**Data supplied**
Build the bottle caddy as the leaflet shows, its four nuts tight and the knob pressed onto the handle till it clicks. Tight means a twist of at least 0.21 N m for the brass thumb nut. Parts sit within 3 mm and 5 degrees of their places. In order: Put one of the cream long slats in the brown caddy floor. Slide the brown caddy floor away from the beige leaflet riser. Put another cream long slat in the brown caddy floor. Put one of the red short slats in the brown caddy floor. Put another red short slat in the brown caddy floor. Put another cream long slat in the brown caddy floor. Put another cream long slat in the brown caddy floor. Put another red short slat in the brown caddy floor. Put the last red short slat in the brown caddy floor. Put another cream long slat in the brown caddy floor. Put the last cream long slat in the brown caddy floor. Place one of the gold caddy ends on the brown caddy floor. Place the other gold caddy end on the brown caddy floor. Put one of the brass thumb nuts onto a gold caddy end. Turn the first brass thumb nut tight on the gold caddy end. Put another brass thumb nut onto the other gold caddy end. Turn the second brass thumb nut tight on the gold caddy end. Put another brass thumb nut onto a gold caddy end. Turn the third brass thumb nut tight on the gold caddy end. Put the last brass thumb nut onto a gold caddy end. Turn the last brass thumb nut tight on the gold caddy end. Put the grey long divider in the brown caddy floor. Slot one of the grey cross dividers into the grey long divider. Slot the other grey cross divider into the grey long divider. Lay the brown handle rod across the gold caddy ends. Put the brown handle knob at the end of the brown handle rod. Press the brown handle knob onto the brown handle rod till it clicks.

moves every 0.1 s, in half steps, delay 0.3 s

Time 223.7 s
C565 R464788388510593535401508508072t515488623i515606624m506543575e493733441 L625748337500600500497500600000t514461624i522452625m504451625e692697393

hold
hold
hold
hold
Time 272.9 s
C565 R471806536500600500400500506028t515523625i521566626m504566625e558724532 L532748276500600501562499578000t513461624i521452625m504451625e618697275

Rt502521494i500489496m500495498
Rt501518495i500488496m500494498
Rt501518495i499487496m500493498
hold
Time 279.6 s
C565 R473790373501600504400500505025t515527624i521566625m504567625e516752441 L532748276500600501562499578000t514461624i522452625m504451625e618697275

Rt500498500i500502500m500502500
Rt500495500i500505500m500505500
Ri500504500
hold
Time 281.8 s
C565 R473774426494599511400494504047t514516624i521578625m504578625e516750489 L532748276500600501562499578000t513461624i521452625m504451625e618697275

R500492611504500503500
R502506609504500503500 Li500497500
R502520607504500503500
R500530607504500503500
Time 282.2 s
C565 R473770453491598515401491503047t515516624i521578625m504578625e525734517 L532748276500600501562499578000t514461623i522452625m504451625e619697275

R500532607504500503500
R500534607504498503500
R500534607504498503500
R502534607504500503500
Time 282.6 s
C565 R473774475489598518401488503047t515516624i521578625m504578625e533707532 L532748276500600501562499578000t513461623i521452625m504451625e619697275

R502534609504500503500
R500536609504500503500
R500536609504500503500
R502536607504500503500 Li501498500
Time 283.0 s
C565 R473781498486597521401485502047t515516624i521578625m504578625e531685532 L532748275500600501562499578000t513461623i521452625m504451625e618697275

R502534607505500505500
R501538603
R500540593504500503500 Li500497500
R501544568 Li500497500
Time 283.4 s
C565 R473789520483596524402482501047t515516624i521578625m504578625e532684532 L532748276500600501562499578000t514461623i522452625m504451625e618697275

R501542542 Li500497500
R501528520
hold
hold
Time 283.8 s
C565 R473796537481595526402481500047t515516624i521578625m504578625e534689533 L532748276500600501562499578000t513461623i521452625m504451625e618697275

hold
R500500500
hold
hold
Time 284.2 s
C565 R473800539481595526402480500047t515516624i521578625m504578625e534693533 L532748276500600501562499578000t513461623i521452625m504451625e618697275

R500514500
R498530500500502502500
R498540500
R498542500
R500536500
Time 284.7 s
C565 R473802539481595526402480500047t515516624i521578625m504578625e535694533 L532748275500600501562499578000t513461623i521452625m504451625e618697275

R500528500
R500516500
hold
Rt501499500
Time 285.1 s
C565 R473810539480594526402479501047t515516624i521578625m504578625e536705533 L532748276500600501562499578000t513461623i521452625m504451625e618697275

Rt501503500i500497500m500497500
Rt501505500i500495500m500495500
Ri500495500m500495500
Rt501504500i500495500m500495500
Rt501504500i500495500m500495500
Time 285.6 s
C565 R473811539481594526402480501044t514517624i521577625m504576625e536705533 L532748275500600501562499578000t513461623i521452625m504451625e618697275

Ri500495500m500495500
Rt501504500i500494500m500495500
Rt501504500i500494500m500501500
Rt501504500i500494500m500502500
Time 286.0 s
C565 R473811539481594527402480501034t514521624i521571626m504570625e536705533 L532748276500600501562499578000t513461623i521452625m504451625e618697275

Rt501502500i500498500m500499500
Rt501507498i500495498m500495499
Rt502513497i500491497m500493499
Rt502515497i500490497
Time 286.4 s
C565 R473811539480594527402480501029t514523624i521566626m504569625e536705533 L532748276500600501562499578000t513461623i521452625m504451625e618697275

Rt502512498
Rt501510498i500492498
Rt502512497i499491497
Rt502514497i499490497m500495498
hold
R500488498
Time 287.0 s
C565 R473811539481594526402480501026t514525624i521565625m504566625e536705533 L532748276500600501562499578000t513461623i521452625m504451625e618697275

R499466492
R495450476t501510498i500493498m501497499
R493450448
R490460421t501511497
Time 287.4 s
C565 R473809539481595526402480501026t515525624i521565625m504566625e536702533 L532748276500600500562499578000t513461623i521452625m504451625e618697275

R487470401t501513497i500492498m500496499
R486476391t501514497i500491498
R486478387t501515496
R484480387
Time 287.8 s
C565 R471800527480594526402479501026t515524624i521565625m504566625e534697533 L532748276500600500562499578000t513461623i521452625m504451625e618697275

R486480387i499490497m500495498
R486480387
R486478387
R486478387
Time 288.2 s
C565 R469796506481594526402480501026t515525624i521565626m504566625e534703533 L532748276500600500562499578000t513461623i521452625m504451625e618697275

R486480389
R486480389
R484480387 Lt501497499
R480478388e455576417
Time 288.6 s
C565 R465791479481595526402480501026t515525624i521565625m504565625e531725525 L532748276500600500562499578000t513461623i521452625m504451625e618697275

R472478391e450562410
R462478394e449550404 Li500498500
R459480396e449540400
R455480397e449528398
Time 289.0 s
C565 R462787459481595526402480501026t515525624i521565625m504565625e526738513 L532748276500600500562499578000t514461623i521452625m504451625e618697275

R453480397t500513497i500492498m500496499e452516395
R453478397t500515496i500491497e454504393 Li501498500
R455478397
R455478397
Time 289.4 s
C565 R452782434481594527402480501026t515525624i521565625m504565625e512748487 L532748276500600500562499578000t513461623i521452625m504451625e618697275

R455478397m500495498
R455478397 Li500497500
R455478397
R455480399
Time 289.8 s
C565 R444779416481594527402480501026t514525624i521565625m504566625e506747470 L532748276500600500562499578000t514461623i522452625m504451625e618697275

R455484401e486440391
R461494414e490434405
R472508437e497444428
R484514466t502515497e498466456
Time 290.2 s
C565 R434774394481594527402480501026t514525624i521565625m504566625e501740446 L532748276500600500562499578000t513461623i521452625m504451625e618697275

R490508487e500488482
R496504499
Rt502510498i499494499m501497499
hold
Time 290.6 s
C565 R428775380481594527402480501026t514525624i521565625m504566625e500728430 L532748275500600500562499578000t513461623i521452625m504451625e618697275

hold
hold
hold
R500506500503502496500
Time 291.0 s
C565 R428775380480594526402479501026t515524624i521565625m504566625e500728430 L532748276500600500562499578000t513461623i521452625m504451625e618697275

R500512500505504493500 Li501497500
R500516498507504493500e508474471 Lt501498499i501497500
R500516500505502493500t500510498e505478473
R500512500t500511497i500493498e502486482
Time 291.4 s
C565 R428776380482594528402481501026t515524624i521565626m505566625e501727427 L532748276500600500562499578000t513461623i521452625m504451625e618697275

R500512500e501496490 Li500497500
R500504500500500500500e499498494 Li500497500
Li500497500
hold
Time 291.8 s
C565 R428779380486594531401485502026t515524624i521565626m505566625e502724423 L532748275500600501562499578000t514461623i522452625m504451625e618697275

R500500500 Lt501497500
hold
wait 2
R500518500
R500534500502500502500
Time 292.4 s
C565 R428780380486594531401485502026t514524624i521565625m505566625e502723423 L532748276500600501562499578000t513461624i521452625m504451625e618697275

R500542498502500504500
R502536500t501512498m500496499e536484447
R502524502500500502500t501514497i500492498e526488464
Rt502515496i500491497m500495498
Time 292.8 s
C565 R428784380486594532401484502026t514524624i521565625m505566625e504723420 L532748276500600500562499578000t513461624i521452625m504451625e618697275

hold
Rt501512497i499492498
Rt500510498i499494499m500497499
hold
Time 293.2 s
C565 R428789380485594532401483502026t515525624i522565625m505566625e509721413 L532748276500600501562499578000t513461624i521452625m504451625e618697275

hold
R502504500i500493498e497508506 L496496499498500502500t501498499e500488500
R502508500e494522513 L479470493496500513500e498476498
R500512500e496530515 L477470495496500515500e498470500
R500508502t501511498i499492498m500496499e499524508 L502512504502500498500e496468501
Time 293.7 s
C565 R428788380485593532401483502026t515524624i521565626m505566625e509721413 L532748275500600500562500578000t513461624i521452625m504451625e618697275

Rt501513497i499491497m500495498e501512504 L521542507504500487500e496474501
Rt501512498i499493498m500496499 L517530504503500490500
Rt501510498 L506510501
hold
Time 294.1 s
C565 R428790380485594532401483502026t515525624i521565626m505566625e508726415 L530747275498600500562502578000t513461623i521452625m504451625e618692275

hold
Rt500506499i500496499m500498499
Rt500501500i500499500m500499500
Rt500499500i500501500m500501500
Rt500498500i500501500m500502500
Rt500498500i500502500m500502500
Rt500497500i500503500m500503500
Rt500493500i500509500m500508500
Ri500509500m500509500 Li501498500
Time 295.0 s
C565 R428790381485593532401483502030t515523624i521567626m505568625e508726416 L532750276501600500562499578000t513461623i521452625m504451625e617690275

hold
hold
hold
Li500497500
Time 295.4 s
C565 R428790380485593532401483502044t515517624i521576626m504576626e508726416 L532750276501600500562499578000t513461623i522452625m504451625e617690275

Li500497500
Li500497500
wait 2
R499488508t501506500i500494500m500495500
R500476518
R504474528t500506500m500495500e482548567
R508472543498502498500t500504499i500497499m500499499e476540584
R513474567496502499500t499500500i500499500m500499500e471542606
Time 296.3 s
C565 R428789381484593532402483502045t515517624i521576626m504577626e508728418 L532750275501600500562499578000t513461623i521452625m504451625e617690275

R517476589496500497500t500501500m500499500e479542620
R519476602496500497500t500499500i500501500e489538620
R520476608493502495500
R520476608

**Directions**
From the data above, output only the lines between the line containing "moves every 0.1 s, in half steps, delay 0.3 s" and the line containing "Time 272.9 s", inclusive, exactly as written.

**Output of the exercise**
moves every 0.1 s, in half steps, delay 0.3 s

Time 223.7 s
C565 R464788388510593535401508508072t515488623i515606624m506543575e493733441 L625748337500600500497500600000t514461624i522452625m504451625e692697393

hold
hold
hold
hold
Time 272.9 s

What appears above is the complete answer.